Tuesday, January 06, 2015

Not quite the Harvard plan, but....

The NYT's Robert Pear reports that Harvard profs are up in arms because a small deductible and copays have been added to the university health plan, taking the actuarial value all the way down to... 91%.

Pear contrasts this to the 70% AV mandated for silver ACA plans, the "most popular" metal level. Which is fine, except...more than half of silver plan buyers qualify for Cost Sharing Reduction (CSR) at a level strong enough to take the AV up to 87% or 94%, depending on income level.

I have a post coming up on healthinsurance.org that teases out of enrollment stats published by New York State and HHS the likely percentages of ACA private plan buyers who access the higher levels of CSR, and the overall percentages of direct ACA beneficiaries who have obtained high-AV insurance.

The broader point: clunky or overly complex as the ACA's subsidy and means-tested benefit formulas may seem, they do work broadly to keep out-of-pocket costs relatively low for low-income beneficiaries.

Hope you'll tune in to the healthinsurance.org piece.

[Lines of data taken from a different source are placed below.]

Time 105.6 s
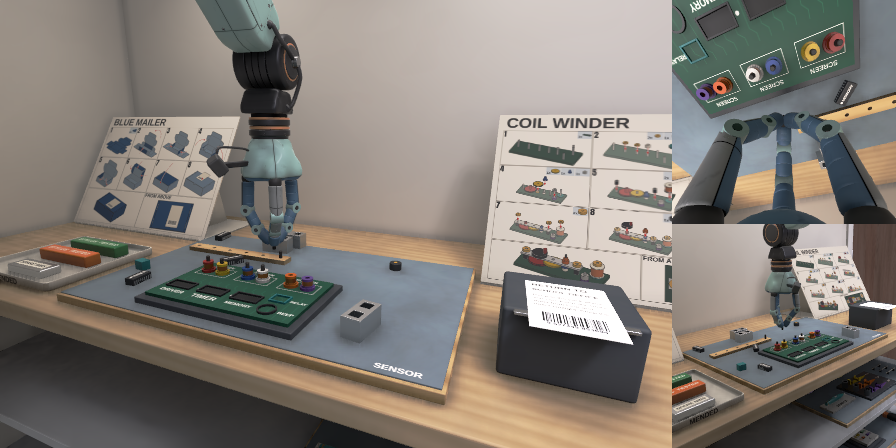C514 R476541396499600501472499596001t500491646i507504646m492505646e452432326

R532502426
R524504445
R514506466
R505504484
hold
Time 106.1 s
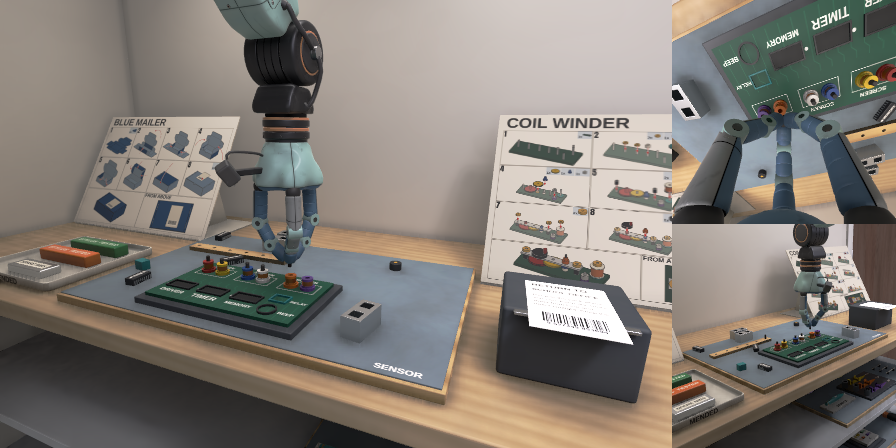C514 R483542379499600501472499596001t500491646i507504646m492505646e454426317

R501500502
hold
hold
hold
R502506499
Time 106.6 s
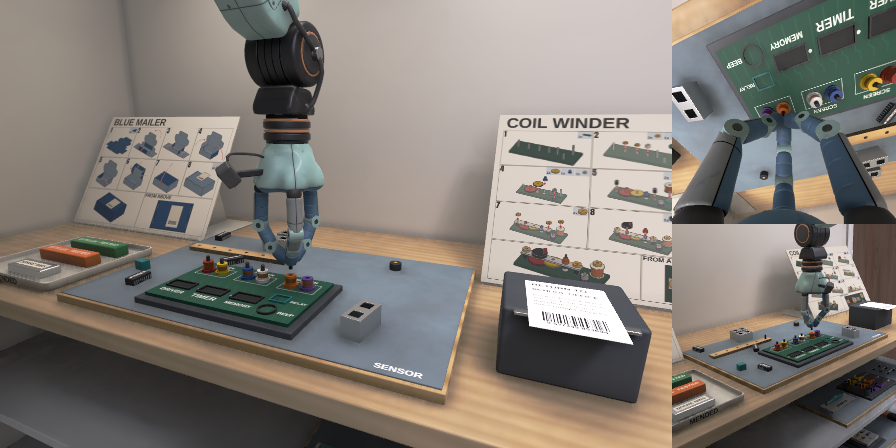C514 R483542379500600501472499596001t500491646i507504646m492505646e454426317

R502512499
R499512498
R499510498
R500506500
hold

Update: The New York enrollment numbers also show that only 18% of silver plan buyers in the state had no CSR at all. I tend to discount the value of CSR to buyers with income between 200-250% FPL, for whom CSR boosts the silver plan AV to just 73%.  But it's really inaccurate to say that silver plans "typically" cover 70% of costs. That's probably true for less than a quarter of silver plan buyers.